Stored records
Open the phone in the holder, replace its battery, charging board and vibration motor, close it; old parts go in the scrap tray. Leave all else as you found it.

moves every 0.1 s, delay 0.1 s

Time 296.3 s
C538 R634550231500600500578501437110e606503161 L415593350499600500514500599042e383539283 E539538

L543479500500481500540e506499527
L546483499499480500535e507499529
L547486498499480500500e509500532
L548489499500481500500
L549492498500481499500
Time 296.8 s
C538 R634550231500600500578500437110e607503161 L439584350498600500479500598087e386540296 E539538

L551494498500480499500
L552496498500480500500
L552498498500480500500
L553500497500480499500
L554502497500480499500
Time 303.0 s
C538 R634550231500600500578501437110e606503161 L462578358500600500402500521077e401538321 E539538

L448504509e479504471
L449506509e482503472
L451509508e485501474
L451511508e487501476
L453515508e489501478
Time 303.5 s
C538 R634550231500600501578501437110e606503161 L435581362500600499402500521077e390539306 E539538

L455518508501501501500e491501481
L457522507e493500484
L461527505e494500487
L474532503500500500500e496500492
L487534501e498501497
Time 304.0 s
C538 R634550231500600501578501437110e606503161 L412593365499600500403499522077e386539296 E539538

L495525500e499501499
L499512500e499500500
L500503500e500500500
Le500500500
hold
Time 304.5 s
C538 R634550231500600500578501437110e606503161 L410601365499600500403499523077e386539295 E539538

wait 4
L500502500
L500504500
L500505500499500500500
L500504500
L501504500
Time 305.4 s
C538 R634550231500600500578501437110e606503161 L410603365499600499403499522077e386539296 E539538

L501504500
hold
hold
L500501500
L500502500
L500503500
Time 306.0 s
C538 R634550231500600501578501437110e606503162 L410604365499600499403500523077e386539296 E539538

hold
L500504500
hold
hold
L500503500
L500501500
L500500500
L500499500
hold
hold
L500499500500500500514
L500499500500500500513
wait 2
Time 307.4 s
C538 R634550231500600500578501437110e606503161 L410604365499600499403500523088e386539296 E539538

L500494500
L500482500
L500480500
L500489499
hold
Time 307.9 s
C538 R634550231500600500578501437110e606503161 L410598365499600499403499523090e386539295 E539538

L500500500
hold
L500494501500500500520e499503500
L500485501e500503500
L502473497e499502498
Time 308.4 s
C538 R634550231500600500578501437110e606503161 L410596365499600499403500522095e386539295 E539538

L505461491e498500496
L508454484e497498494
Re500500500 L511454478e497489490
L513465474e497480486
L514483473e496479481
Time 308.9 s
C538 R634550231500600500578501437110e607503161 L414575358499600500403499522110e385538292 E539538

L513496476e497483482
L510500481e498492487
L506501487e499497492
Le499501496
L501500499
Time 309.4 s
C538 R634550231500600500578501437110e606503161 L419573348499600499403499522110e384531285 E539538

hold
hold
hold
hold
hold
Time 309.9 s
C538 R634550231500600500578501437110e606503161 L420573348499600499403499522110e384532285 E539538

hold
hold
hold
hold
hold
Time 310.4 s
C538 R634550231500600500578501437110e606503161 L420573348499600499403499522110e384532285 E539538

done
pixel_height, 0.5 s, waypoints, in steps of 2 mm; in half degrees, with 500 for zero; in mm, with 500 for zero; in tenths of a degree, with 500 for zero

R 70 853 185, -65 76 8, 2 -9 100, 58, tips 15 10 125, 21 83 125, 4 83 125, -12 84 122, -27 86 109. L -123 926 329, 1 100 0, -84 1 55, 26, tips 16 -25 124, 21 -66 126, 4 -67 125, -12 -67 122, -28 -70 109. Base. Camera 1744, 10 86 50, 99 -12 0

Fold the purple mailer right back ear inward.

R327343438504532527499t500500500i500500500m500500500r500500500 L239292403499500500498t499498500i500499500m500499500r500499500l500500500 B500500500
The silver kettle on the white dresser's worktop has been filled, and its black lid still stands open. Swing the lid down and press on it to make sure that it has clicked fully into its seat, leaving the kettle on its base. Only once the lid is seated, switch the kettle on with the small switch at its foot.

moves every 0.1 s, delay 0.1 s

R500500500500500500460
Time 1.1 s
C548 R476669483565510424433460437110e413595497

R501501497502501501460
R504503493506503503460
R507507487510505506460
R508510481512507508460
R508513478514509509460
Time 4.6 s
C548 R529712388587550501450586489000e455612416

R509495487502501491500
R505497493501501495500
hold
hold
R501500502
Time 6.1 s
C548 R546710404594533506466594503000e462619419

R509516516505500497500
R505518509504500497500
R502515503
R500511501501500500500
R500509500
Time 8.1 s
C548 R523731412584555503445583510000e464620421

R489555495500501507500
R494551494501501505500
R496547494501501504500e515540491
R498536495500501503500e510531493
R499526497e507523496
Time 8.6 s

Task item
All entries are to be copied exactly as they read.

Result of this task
Open the phone in the holder, replace its battery, charging board and vibration motor, close it; old parts go in the scrap tray. Leave all else as you found it.

moves every 0.1 s, delay 0.1 s

Time 296.3 s
C538 R634550231500600500578501437110e606503161 L415593350499600500514500599042e383539283 E539538

L543479500500481500540e506499527
L546483499499480500535e507499529
L547486498499480500500e509500532
L548489499500481500500
L549492498500481499500
Time 296.8 s
C538 R634550231500600500578500437110e607503161 L439584350498600500479500598087e386540296 E539538

L551494498500480499500
L552496498500480500500
L552498498500480500500
L553500497500480499500
L554502497500480499500
Time 303.0 s
C538 R634550231500600500578501437110e606503161 L462578358500600500402500521077e401538321 E539538

L448504509e479504471
L449506509e482503472
L451509508e485501474
L451511508e487501476
L453515508e489501478
Time 303.5 s
C538 R634550231500600501578501437110e606503161 L435581362500600499402500521077e390539306 E539538

L455518508501501501500e491501481
L457522507e493500484
L461527505e494500487
L474532503500500500500e496500492
L487534501e498501497
Time 304.0 s
C538 R634550231500600501578501437110e606503161 L412593365499600500403499522077e386539296 E539538

L495525500e499501499
L499512500e499500500
L500503500e500500500
Le500500500
hold
Time 304.5 s
C538 R634550231500600500578501437110e606503161 L410601365499600500403499523077e386539295 E539538

wait 4
L500502500
L500504500
L500505500499500500500
L500504500
L501504500
Time 305.4 s
C538 R634550231500600500578501437110e606503161 L410603365499600499403499522077e386539296 E539538

L501504500
hold
hold
L500501500
L500502500
L500503500
Time 306.0 s
C538 R634550231500600501578501437110e606503162 L410604365499600499403500523077e386539296 E539538

hold
L500504500
hold
hold
L500503500
L500501500
L500500500
L500499500
hold
hold
L500499500500500500514
L500499500500500500513
wait 2
Time 307.4 s
C538 R634550231500600500578501437110e606503161 L410604365499600499403500523088e386539296 E539538

L500494500
L500482500
L500480500
L500489499
hold
Time 307.9 s
C538 R634550231500600500578501437110e606503161 L410598365499600499403499523090e386539295 E539538

L500500500
hold
L500494501500500500520e499503500
L500485501e500503500
L502473497e499502498
Time 308.4 s
C538 R634550231500600500578501437110e606503161 L410596365499600499403500522095e386539295 E539538

L505461491e498500496
L508454484e497498494
Re500500500 L511454478e497489490
L513465474e497480486
L514483473e496479481
Time 308.9 s
C538 R634550231500600500578501437110e607503161 L414575358499600500403499522110e385538292 E539538

L513496476e497483482
L510500481e498492487
L506501487e499497492
Le499501496
L501500499
Time 309.4 s
C538 R634550231500600500578501437110e606503161 L419573348499600499403499522110e384531285 E539538

hold
hold
hold
hold
hold
Time 309.9 s
C538 R634550231500600500578501437110e606503161 L420573348499600499403499522110e384532285 E539538

hold
hold
hold
hold
hold
Time 310.4 s
C538 R634550231500600500578501437110e606503161 L420573348499600499403499522110e384532285 E539538

done
pixel_height, 0.5 s, waypoints, in steps of 2 mm; in half degrees, with 500 for zero; in mm, with 500 for zero; in tenths of a degree, with 500 for zero

R 70 853 185, -65 76 8, 2 -9 100, 58, tips 15 10 125, 21 83 125, 4 83 125, -12 84 122, -27 86 109. L -123 926 329, 1 100 0, -84 1 55, 26, tips 16 -25 124, 21 -66 126, 4 -67 125, -12 -67 122, -28 -70 109. Base. Camera 1744, 10 86 50, 99 -12 0

Fold the purple mailer right back ear inward.

R327343438504532527499t500500500i500500500m500500500r500500500 L239292403499500500498t499498500i500499500m500499500r500499500l500500500 B500500500
The silver kettle on the white dresser's worktop has been filled, and its black lid still stands open. Swing the lid down and press on it to make sure that it has clicked fully into its seat, leaving the kettle on its base. Only once the lid is seated, switch the kettle on with the small switch at its foot.

moves every 0.1 s, delay 0.1 s

R500500500500500500460
Time 1.1 s
C548 R476669483565510424433460437110e413595497

R501501497502501501460
R504503493506503503460
R507507487510505506460
R508510481512507508460
R508513478514509509460
Time 4.6 s
C548 R529712388587550501450586489000e455612416

R509495487502501491500
R505497493501501495500
hold
hold
R501500502
Time 6.1 s
C548 R546710404594533506466594503000e462619419

R509516516505500497500
R505518509504500497500
R502515503
R500511501501500500500
R500509500
Time 8.1 s
C548 R523731412584555503445583510000e464620421

R489555495500501507500
R494551494501501505500
R496547494501501504500e515540491
R498536495500501503500e510531493
R499526497e507523496
Time 8.6 s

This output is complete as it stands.